Puisse cette célébration du Bicentenaire de la naissance
du poète et génie national russe, Pouchkine, marquer
une nouvelle étape dans l'histoire des littératures
africaines.
Cet
ouvrage n'aurait pas pu voir le jour sans la ferme détermination
de Mme Christiane Diop directrice de la revue Présence
Africaine. L'intérêt de la revue et de la maison
d'édition du même nom pour la Russie ne date pas d'aujourd'hui.
Déjà en 1961, Présence Africaine publiait
un livre sur les Etudes africaines en Russie. Dans les colonnes
de la revue, plusieurs africanistes russes eurent l'opportunité
de publier leurs travaux au fil des années. Quelques auteurs
de la maison d'édition, spécialisée dans la
littérature africaine, furent traduits et publiés
en russe.
En
1996, la publication de ma biographie d'Abraham Hanibal par Présence
Africaine allait dans le droit fil de la ligne éditoriale
de cet éditeur qui tenait ainsi à souligner que l'Afrique
était aussi présente en Russie.
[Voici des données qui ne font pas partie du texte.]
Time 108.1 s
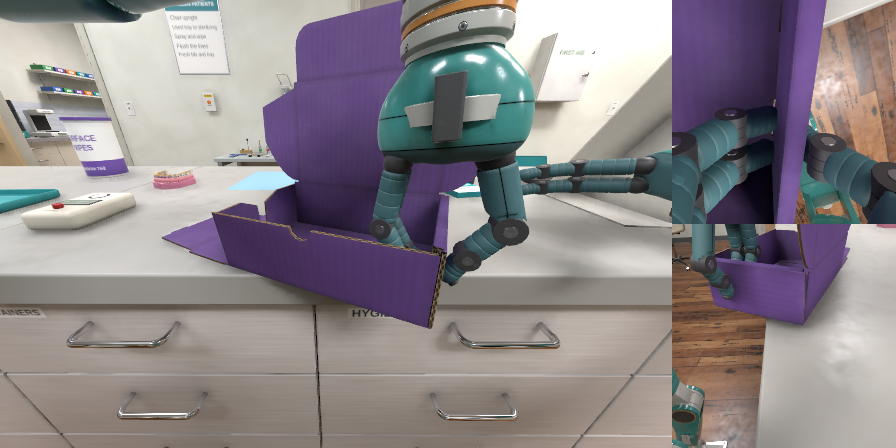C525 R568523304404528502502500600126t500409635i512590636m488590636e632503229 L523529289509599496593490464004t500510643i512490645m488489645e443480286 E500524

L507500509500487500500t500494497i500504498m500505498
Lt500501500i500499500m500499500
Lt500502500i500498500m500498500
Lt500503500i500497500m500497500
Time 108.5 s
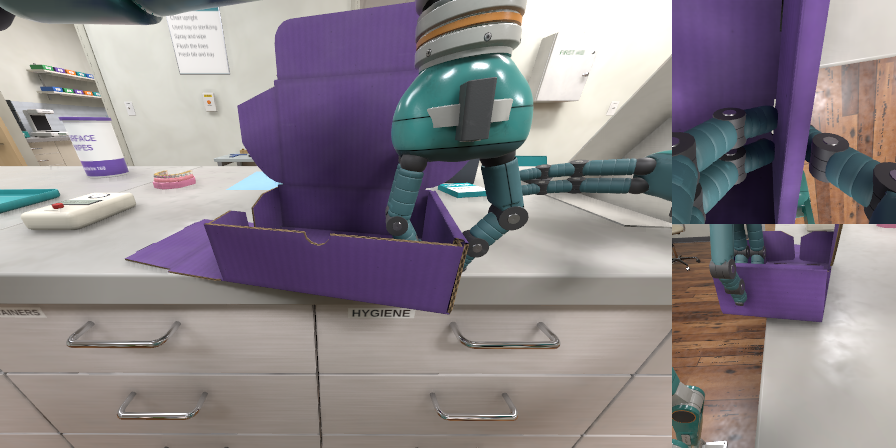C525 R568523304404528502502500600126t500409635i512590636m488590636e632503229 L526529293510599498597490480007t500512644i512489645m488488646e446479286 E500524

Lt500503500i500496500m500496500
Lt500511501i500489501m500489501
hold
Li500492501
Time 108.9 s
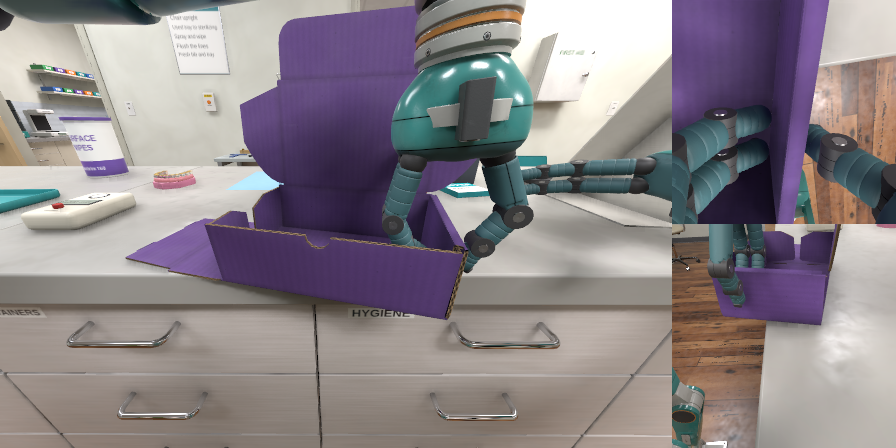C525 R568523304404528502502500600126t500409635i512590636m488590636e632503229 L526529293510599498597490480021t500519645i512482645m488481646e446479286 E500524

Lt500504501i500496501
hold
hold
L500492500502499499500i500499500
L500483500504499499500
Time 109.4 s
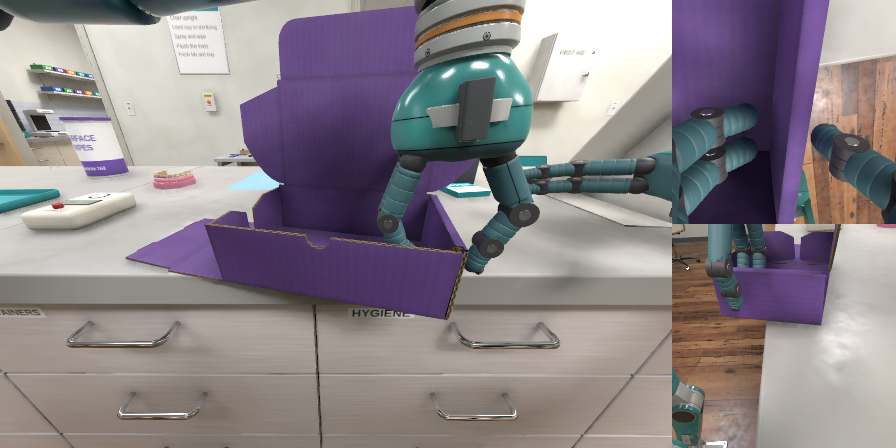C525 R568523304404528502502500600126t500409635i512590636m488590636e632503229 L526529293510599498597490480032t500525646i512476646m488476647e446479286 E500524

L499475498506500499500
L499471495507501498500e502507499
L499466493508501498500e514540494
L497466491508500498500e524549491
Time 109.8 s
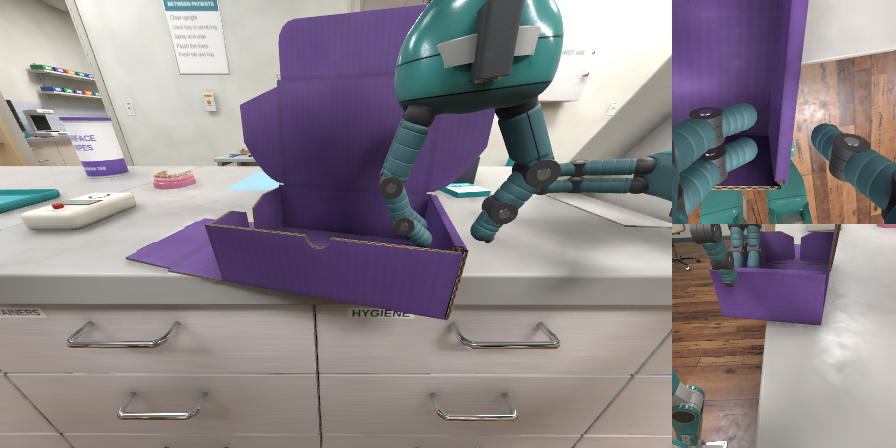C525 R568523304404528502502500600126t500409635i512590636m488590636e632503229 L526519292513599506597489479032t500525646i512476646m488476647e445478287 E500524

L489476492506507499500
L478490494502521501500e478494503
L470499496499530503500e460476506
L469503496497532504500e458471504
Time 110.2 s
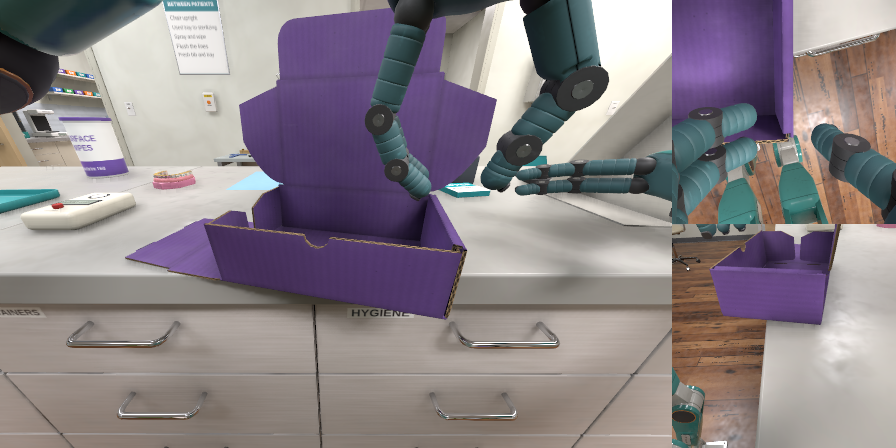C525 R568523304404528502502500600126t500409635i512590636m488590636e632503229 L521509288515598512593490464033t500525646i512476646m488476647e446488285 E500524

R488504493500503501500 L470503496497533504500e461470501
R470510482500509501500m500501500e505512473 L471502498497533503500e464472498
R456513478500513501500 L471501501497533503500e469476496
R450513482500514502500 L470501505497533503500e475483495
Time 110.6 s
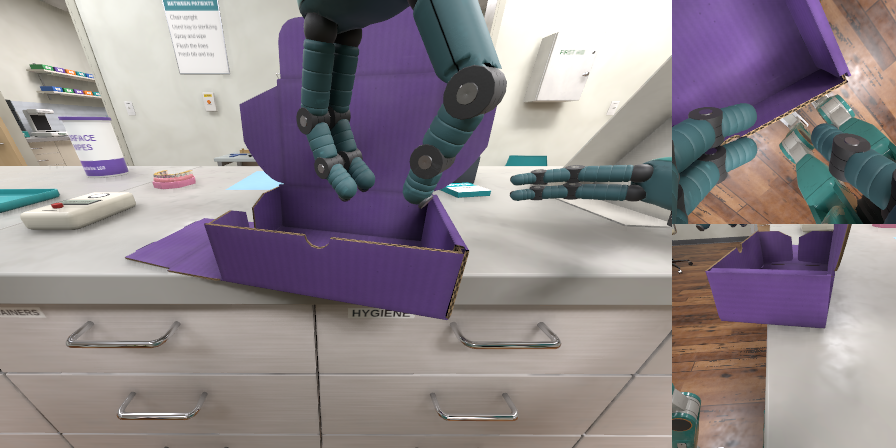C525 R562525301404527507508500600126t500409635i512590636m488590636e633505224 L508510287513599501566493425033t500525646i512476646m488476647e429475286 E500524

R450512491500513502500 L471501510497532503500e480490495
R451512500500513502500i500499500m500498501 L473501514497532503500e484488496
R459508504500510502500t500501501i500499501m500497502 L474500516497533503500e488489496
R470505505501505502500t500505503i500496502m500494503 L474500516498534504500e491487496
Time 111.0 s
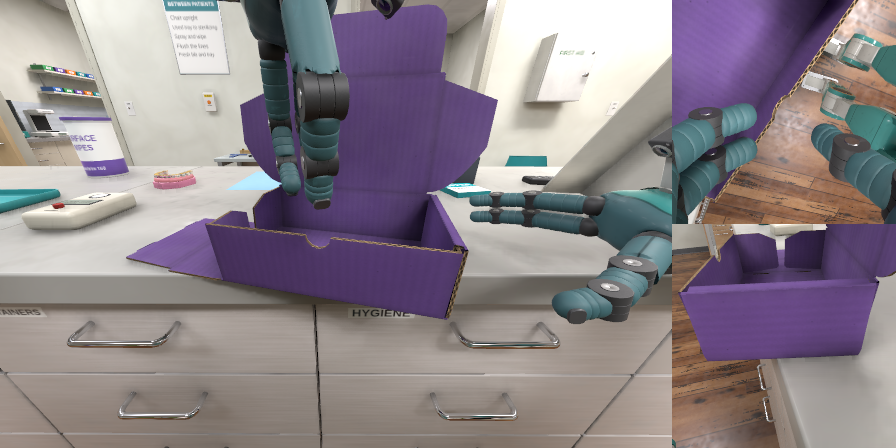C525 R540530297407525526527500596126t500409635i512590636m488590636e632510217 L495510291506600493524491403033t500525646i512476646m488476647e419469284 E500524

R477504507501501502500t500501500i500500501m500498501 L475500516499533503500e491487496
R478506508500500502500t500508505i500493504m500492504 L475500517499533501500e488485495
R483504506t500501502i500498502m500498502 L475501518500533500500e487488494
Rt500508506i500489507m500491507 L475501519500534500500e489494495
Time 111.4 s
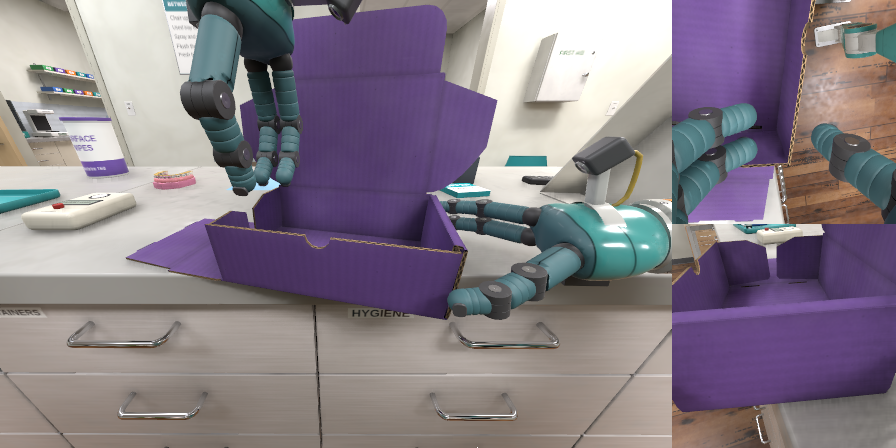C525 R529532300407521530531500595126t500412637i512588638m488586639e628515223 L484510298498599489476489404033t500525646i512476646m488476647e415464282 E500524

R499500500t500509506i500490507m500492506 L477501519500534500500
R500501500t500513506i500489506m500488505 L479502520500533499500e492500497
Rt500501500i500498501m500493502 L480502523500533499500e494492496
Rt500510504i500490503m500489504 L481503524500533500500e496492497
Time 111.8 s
Abraham Hanibal,
l'aïeul noir de Pouchkine, vient d'être traduit et
publié en Russie aux Editions Molodaïa Guardia
de Moscou.
Je
remercie très sincèrement tous ceux qui ont collaboré
à la préparation de cet ouvrage, en particulier, Lucie
N'Kaké, Janis Mayes, Andrei, A. Blakely, L. Golden, W. Girardin,
C. Fioupou, F. Balogoun, M. Claxton, M-O Boyer, R. Agonsè,
B. Touré, D. Sègla et tous que je ne peux nommer ici.